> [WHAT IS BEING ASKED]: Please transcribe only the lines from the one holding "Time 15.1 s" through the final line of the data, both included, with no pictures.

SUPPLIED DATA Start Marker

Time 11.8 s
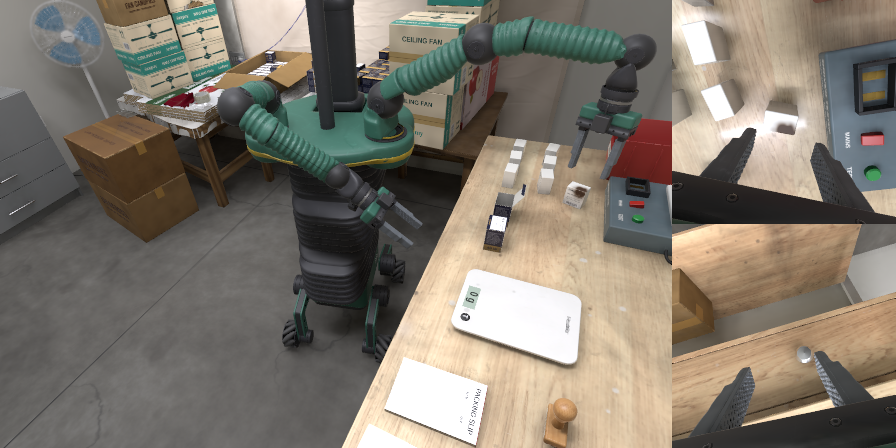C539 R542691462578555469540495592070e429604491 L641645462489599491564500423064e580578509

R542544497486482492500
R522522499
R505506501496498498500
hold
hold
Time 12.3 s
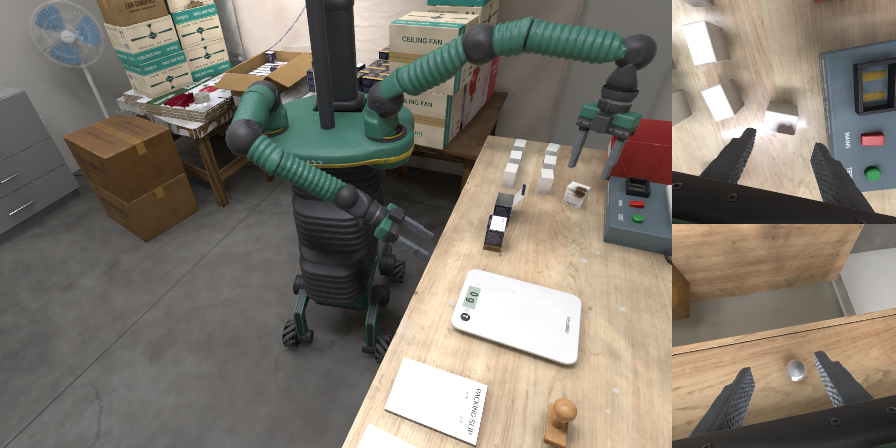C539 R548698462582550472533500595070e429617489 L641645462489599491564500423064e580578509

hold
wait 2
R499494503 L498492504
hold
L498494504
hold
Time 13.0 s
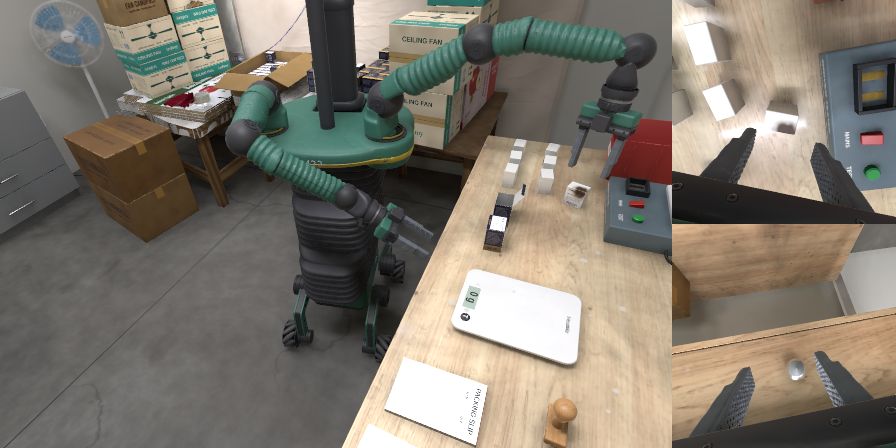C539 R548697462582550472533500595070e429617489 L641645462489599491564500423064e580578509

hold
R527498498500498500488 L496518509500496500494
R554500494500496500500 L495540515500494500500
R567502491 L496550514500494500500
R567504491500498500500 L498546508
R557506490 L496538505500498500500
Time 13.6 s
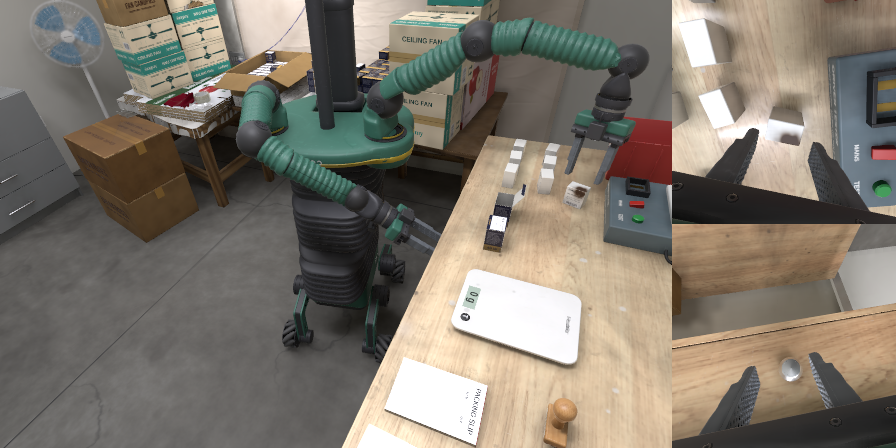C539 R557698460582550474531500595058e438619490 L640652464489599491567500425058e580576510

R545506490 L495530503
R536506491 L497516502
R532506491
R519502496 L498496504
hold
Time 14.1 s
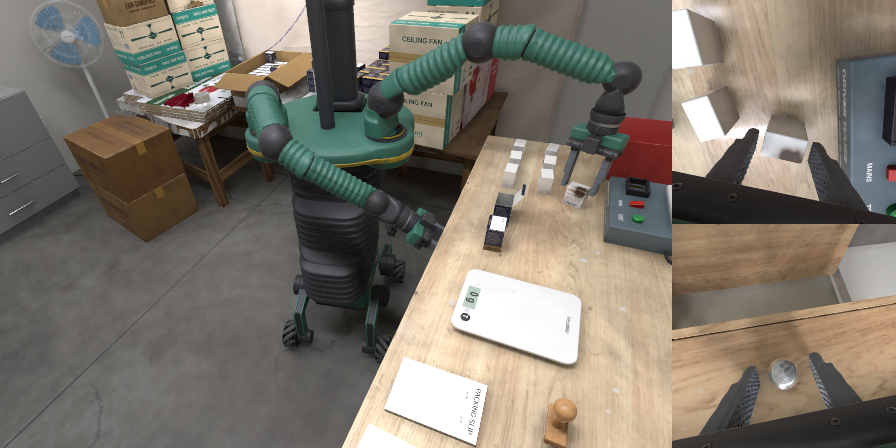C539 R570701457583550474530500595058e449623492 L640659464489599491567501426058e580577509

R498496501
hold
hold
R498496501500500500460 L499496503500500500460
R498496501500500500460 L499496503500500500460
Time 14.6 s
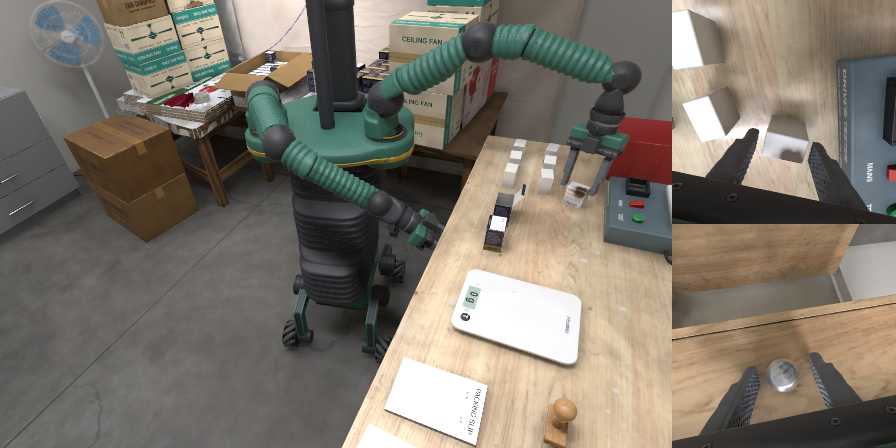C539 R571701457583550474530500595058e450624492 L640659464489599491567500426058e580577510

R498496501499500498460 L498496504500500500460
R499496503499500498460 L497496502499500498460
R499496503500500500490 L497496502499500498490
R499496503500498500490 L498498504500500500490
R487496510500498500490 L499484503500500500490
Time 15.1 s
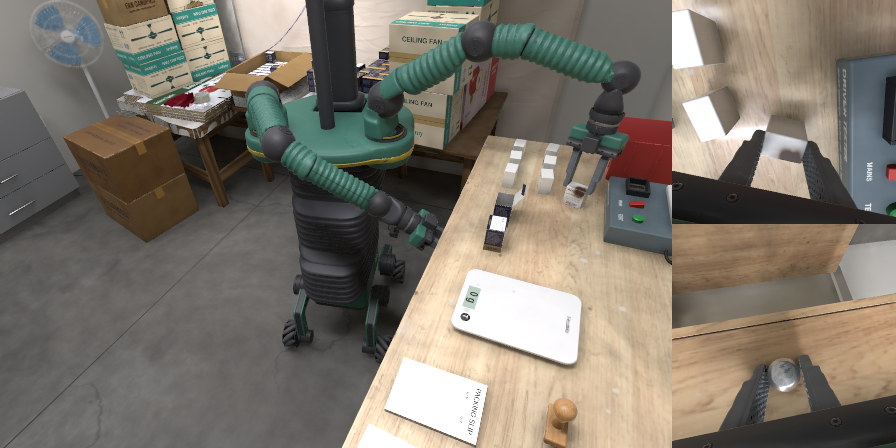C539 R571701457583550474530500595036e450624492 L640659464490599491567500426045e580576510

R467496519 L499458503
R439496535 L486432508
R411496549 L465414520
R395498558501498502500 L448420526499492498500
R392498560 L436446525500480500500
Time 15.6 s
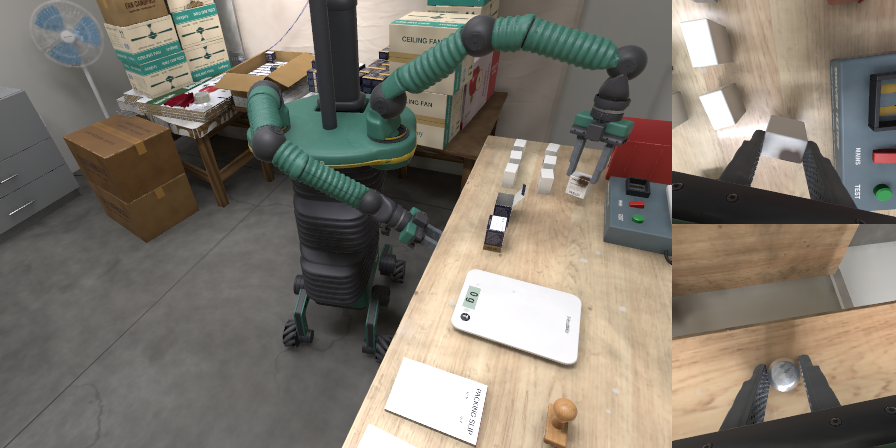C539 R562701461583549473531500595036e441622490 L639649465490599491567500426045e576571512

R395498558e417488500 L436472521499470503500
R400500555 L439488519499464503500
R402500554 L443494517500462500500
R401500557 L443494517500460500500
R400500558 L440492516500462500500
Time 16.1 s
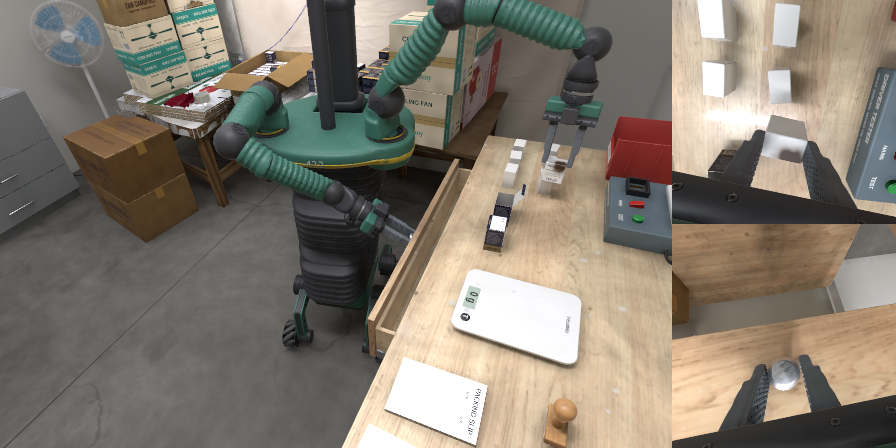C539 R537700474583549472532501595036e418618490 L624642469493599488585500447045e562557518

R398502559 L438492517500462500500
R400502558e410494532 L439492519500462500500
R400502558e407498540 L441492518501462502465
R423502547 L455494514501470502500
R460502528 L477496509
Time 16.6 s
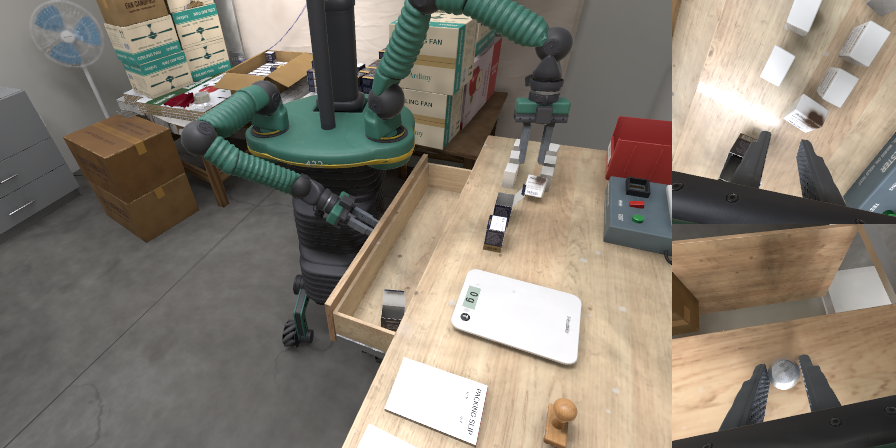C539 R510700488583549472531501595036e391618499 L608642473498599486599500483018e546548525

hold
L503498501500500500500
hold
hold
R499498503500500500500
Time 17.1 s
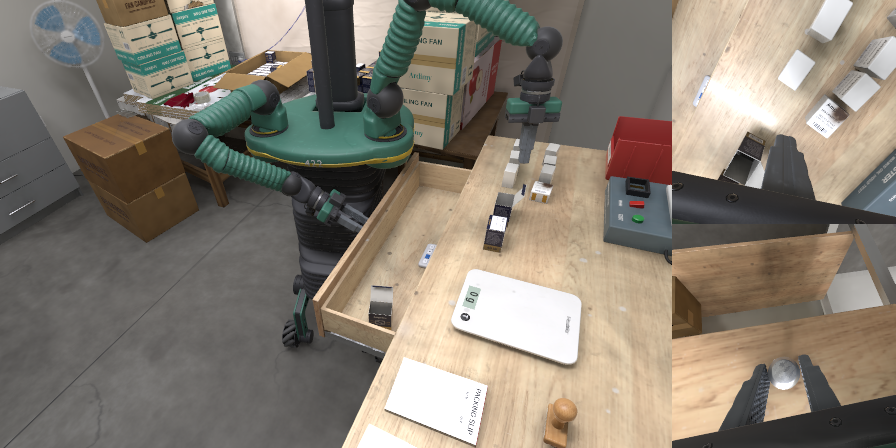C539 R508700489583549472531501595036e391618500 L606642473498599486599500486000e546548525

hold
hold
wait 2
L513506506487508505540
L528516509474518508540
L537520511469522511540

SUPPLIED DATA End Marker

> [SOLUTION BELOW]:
Time 15.1 s
C539 R571701457583550474530500595036e450624492 L640659464490599491567500426045e580576510

R467496519 L499458503
R439496535 L486432508
R411496549 L465414520
R395498558501498502500 L448420526499492498500
R392498560 L436446525500480500500
Time 15.6 s
C539 R562701461583549473531500595036e441622490 L639649465490599491567500426045e576571512

R395498558e417488500 L436472521499470503500
R400500555 L439488519499464503500
R402500554 L443494517500462500500
R401500557 L443494517500460500500
R400500558 L440492516500462500500
Time 16.1 s
C539 R537700474583549472532501595036e418618490 L624642469493599488585500447045e562557518

R398502559 L438492517500462500500
R400502558e410494532 L439492519500462500500
R400502558e407498540 L441492518501462502465
R423502547 L455494514501470502500
R460502528 L477496509
Time 16.6 s
C539 R510700488583549472531501595036e391618499 L608642473498599486599500483018e546548525

hold
L503498501500500500500
hold
hold
R499498503500500500500
Time 17.1 s
C539 R508700489583549472531501595036e391618500 L606642473498599486599500486000e546548525

hold
hold
wait 2
L513506506487508505540
L528516509474518508540
L537520511469522511540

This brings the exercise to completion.